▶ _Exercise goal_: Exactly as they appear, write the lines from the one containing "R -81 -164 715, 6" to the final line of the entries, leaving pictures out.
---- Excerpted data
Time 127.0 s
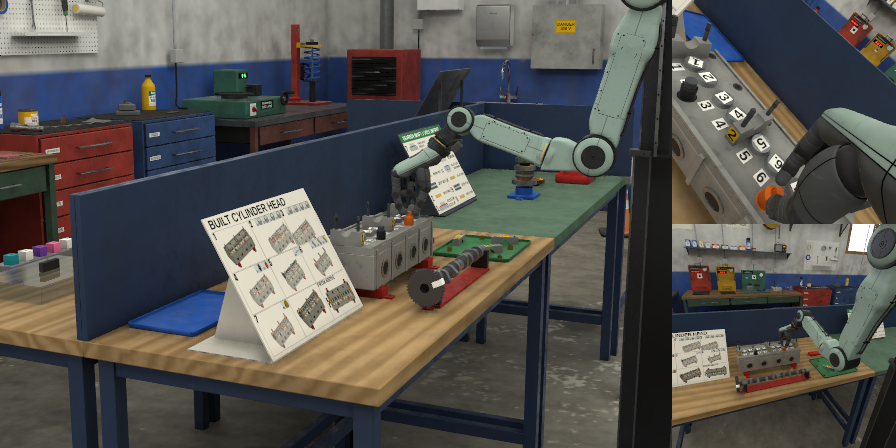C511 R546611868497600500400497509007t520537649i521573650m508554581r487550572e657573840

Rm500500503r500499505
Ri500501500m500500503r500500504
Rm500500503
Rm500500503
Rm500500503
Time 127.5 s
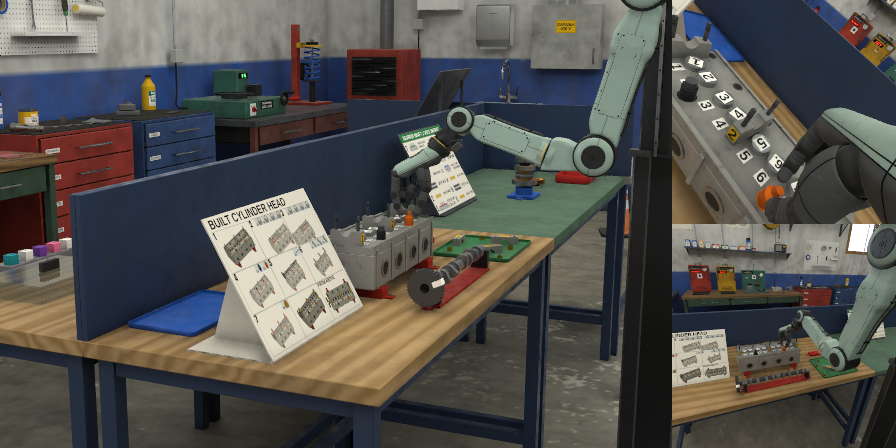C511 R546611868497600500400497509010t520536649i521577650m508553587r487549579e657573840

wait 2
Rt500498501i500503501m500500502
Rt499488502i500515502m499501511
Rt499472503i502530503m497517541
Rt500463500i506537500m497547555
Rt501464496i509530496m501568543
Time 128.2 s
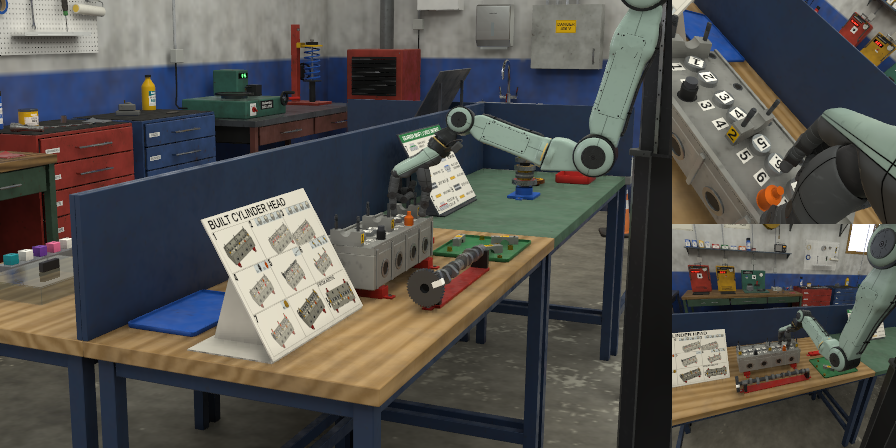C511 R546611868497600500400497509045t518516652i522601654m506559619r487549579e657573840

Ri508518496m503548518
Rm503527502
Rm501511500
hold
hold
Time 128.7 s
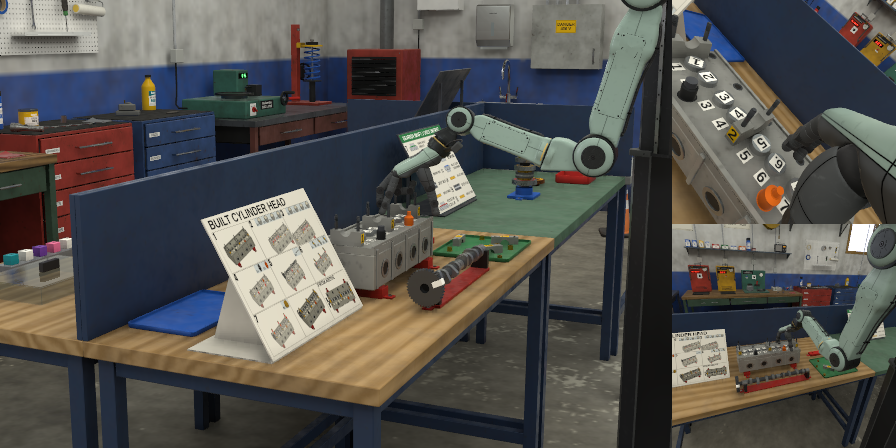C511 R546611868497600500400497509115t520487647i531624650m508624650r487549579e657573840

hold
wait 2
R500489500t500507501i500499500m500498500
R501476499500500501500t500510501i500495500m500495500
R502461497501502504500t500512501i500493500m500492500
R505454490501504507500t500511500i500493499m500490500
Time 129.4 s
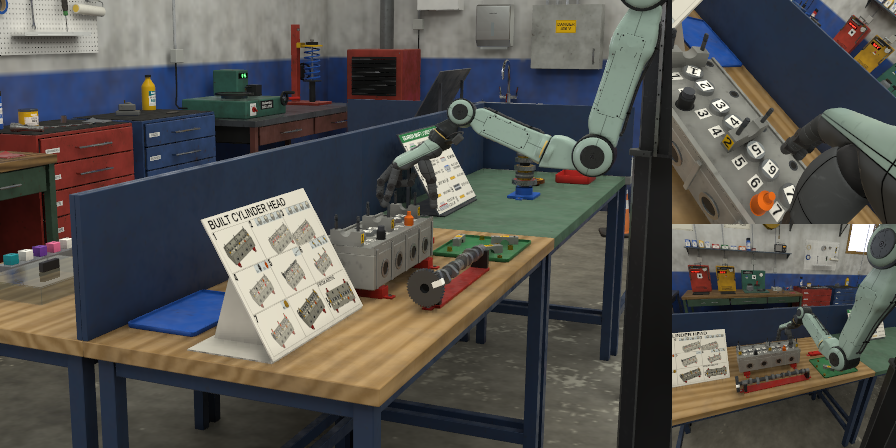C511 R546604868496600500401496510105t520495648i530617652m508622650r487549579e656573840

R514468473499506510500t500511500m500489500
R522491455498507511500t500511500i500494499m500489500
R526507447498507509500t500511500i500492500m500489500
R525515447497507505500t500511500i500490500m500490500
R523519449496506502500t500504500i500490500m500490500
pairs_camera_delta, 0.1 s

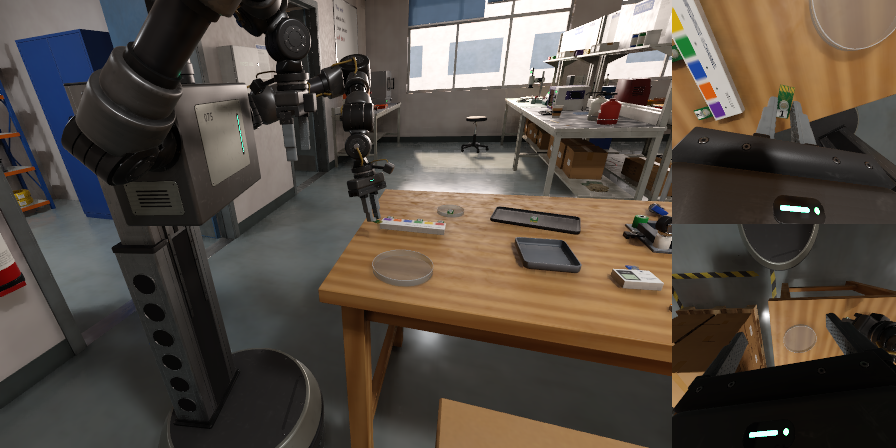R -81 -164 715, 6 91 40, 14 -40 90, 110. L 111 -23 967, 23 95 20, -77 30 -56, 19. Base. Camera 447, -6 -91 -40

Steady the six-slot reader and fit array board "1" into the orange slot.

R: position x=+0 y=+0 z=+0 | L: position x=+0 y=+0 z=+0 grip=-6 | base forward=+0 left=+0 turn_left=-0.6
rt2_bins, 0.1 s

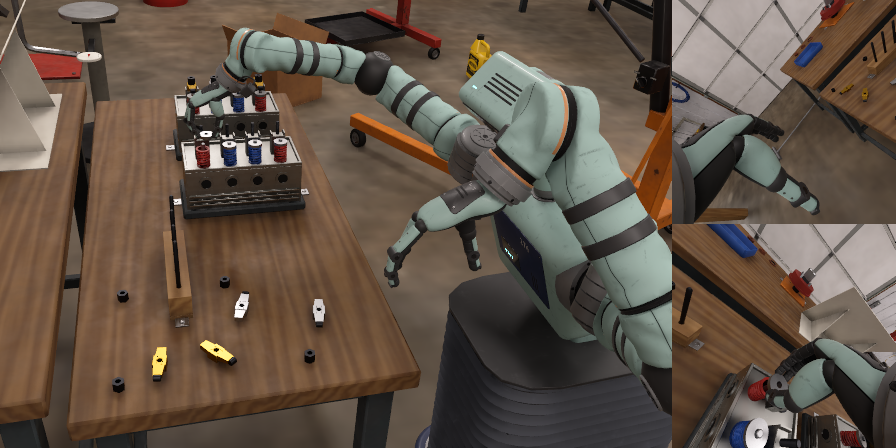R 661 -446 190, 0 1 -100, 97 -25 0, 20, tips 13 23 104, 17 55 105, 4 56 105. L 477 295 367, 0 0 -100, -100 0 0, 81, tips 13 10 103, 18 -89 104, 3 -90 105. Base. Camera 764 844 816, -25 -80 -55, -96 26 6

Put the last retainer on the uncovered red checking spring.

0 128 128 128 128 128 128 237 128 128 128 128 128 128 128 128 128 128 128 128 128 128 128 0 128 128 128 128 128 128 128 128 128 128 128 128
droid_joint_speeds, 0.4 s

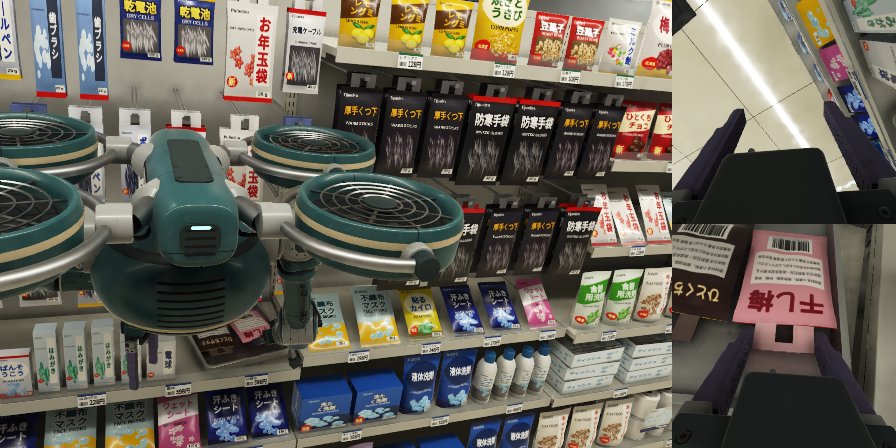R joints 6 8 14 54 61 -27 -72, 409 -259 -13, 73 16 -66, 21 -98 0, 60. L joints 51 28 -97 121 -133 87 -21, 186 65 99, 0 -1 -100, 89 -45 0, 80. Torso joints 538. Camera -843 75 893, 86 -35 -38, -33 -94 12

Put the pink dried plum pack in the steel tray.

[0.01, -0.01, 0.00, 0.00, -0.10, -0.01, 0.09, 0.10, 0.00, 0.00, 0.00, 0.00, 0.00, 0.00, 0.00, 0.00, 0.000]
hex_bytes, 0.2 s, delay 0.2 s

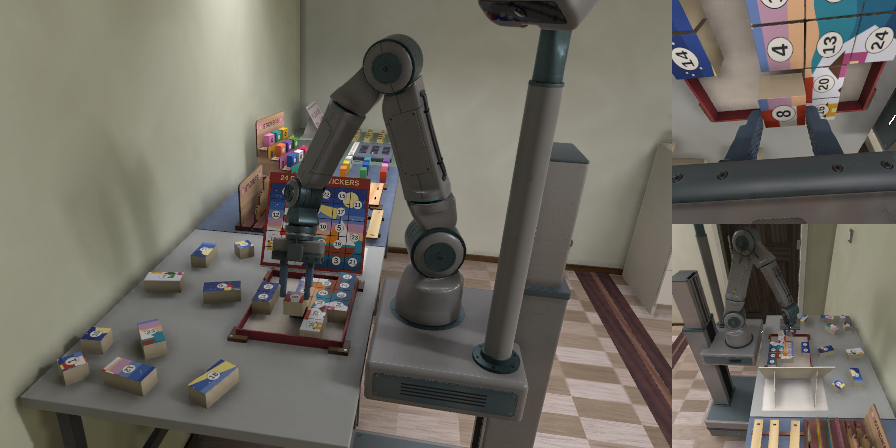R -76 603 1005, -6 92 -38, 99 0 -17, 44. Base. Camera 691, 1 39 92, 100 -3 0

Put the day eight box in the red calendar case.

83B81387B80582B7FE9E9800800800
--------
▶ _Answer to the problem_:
R -81 -164 715, 6 91 40, 14 -40 90, 110. L 111 -23 967, 23 95 20, -77 30 -56, 19. Base. Camera 447, -6 -91 -40

Steady the six-slot reader and fit array board "1" into the orange slot.

R: position x=+0 y=+0 z=+0 | L: position x=+0 y=+0 z=+0 grip=-6 | base forward=+0 left=+0 turn_left=-0.6
rt2_bins, 0.1 s

R 661 -446 190, 0 1 -100, 97 -25 0, 20, tips 13 23 104, 17 55 105, 4 56 105. L 477 295 367, 0 0 -100, -100 0 0, 81, tips 13 10 103, 18 -89 104, 3 -90 105. Base. Camera 764 844 816, -25 -80 -55, -96 26 6

Put the last retainer on the uncovered red checking spring.

0 128 128 128 128 128 128 237 128 128 128 128 128 128 128 128 128 128 128 128 128 128 128 0 128 128 128 128 128 128 128 128 128 128 128 128
droid_joint_speeds, 0.4 s

R joints 6 8 14 54 61 -27 -72, 409 -259 -13, 73 16 -66, 21 -98 0, 60. L joints 51 28 -97 121 -133 87 -21, 186 65 99, 0 -1 -100, 89 -45 0, 80. Torso joints 538. Camera -843 75 893, 86 -35 -38, -33 -94 12

Put the pink dried plum pack in the steel tray.

[0.01, -0.01, 0.00, 0.00, -0.10, -0.01, 0.09, 0.10, 0.00, 0.00, 0.00, 0.00, 0.00, 0.00, 0.00, 0.00, 0.000]
hex_bytes, 0.2 s, delay 0.2 s

R -76 603 1005, -6 92 -38, 99 0 -17, 44. Base. Camera 691, 1 39 92, 100 -3 0

Put the day eight box in the red calendar case.

83B81387B80582B7FE9E9800800800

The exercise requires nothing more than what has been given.